The last step is to enable MongoDB during the operating system’s startup and verify it is running.

sudo systemctl daemon-reload
sudo systemctl enable mongod.service
sudo systemctl restart mongod.service
sudo systemctl --type=service --state=active | grep mongod

Installing ElasticSearch

Graylog can be used with Elasticsearch 7.x; follow the below instructions to install the open-source version of Elasticsearch.

wget -q https://artifacts.elastic.co/GPG-KEY-elasticsearch -O myKey
sudo apt-key add myKey
echo "deb https://artifacts.elastic.co/packages/oss-7.x/apt stable main" | sudo tee -a /etc/apt/sources.list.d/elastic-7.x.list
sudo apt-get update && sudo apt-get install elasticsearch-oss

Modify the Elasticsearch configuration file /etc/elasticsearch/elasticsearch.yml, set the cluster name to Graylog, and uncomment action.auto_create_index: false to enable the action:

sudo tee -a /etc/elasticsearch/elasticsearch.yml > /dev/null <<EOT
cluster.name: graylog
action.auto_create_index: false
EOT

After you have modified the configuration, you can start Elasticsearch and verify it is running.

sudo systemctl daemon-reload
sudo systemctl enable elasticsearch.service
sudo systemctl restart elasticsearch.service
sudo systemctl --type=service --state=active | grep elasticsearch

Installing Graylog

wget https://packages.graylog2.org/repo/packages/graylog-4.3-repository_latest.deb
sudo dpkg -i graylog-4.3-repository_latest.deb
sudo apt-get update && sudo apt-get install graylog-server graylog-enterprise-plugins graylog-integrations-plugins graylog-enterprise-integrations-plugins

If you do not want the Integrations Plugins or the Operations Plugins installed, then simply run sudo apt-get install graylog-server.

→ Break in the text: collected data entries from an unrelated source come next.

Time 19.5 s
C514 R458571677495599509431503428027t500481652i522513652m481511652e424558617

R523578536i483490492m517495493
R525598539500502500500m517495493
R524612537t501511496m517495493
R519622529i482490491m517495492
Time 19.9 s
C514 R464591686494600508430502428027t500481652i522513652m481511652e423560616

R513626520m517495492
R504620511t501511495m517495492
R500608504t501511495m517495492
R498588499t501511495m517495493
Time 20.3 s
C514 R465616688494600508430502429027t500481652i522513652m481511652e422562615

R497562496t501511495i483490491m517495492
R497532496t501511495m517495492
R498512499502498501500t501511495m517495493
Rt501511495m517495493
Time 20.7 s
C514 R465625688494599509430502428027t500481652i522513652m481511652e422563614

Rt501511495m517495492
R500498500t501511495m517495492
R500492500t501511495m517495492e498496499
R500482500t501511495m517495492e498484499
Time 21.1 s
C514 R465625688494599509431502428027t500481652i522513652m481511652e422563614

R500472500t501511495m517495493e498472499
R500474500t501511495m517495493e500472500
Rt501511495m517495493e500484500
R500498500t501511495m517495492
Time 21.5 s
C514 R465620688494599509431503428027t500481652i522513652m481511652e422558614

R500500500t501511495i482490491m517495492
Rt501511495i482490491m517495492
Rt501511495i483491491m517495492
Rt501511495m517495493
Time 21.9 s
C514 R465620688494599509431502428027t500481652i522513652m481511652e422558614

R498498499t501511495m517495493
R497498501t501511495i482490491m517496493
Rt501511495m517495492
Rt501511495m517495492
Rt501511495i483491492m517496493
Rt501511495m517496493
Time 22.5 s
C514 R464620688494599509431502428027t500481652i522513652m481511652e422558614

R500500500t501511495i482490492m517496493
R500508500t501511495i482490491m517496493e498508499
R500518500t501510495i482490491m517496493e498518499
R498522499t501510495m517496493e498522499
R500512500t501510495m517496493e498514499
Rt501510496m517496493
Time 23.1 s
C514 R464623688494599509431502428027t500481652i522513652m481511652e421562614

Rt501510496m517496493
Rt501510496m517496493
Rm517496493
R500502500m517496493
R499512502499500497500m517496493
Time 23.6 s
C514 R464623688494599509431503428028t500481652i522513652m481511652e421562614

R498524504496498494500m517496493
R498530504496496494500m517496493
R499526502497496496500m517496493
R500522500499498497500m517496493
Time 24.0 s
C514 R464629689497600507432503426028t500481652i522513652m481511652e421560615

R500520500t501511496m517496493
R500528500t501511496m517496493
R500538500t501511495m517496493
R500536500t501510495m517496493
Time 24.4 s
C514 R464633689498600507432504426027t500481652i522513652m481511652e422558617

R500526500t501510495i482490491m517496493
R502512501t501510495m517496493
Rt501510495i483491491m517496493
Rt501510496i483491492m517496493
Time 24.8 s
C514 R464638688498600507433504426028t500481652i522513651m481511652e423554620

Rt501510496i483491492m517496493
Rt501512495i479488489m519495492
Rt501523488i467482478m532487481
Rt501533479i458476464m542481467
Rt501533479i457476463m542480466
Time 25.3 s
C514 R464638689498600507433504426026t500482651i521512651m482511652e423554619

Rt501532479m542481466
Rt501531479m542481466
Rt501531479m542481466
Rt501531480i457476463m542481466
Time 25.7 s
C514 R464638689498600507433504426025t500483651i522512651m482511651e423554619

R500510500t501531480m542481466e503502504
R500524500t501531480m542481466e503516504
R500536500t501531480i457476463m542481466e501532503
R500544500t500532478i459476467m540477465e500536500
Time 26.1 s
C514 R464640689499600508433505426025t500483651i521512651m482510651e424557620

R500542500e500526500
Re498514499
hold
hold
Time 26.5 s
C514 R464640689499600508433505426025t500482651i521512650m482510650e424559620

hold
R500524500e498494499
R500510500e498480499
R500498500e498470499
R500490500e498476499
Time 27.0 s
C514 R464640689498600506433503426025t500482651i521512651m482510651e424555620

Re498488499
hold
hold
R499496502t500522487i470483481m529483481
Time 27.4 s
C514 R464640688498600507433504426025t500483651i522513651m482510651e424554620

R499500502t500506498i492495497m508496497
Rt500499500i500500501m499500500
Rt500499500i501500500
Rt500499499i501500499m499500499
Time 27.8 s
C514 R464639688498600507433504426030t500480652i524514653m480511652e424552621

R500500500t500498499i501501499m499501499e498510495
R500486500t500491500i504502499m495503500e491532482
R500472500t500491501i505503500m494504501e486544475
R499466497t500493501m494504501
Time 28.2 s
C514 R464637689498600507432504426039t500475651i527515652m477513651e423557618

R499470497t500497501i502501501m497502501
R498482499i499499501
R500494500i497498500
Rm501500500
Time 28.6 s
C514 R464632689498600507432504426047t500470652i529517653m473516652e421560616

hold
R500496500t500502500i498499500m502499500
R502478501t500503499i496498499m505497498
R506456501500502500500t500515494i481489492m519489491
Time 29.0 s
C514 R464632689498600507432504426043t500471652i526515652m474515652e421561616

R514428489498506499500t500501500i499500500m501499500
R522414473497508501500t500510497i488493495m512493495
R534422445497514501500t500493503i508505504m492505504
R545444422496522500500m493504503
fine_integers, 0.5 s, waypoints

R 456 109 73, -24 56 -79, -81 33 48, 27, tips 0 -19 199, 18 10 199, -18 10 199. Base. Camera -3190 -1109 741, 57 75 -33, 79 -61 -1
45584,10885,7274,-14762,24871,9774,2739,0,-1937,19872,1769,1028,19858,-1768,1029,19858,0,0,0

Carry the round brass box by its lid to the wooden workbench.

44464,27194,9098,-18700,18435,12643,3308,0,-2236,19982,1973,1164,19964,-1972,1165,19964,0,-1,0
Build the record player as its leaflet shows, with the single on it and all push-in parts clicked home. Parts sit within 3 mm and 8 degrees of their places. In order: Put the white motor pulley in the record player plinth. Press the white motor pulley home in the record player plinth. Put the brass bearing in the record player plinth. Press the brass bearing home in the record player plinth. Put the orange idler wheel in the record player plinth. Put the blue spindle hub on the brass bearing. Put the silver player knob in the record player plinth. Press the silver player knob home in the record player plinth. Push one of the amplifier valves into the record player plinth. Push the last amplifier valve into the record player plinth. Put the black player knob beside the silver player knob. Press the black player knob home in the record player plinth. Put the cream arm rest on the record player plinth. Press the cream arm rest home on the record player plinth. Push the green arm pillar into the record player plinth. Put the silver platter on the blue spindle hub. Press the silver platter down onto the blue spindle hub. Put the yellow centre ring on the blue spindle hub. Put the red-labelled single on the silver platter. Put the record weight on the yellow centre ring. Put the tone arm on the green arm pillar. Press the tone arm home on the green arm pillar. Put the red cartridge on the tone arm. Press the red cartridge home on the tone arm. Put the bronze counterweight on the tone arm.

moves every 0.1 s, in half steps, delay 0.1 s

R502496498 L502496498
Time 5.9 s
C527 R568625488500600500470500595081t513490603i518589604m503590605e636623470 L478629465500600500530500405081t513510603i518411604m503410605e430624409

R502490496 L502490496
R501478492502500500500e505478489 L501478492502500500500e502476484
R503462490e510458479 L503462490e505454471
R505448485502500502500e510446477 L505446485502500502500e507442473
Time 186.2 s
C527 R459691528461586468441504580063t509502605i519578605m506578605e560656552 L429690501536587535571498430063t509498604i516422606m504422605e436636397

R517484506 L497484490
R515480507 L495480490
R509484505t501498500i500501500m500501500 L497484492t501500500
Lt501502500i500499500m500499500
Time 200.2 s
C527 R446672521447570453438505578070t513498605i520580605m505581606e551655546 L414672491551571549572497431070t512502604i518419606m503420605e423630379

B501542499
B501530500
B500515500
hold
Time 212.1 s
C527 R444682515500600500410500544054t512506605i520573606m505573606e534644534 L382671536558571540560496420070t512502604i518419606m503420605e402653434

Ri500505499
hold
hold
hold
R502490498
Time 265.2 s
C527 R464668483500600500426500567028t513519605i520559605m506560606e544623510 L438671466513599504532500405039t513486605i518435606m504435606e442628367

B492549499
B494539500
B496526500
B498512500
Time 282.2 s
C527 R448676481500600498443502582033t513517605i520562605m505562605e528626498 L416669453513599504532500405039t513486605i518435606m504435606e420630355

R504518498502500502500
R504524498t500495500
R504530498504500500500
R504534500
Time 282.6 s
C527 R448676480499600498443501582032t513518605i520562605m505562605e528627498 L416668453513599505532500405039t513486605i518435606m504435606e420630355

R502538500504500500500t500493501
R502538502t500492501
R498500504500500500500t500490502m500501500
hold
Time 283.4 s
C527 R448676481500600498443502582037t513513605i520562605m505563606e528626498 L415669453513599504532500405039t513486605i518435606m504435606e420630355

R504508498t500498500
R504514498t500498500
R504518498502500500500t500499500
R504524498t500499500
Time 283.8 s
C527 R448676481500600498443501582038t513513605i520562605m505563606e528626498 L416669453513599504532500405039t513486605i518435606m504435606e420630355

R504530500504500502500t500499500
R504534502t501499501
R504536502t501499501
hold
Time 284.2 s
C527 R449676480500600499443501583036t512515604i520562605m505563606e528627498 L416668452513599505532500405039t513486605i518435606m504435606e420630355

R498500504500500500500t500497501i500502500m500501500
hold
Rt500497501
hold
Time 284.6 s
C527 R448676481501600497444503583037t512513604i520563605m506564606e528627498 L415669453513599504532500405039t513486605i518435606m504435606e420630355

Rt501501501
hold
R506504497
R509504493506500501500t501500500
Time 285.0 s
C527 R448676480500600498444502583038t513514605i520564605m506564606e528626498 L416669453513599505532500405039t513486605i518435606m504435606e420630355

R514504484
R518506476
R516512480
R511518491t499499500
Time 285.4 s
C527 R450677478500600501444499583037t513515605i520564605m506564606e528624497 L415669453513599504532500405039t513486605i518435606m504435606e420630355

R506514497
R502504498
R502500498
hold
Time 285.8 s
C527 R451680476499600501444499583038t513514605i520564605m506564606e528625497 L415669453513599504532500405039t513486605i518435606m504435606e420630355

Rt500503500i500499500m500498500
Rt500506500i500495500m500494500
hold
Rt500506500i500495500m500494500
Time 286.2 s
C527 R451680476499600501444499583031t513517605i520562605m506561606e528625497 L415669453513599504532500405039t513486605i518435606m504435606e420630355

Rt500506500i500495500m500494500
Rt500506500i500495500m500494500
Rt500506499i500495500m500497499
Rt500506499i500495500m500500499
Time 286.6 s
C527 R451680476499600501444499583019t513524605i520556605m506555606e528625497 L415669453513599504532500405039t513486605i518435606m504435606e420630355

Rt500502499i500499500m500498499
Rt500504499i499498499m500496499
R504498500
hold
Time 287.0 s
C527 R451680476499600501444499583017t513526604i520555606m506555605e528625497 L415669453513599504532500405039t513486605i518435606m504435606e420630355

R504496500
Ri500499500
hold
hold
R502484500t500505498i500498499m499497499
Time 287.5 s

Edit the Configuration File: Read the instructions within the configurations file and edit as needed, located at /etc/graylog/server/server.conf. Additionally, add password_secret and root_password_sha2 as these are mandatory and Graylog will not start without them.

To create your root_password_sha2 run the following command:

echo -n "Enter Password: " && head -1 </dev/stdin | tr -d '\n' | sha256sum | cut -d" " -f1

To be able to connect to Graylog, you should set http_bind_address to the public hostname or a public IP address of the machine to which you can connect. More information about these settings can be found in Configuring the web interface.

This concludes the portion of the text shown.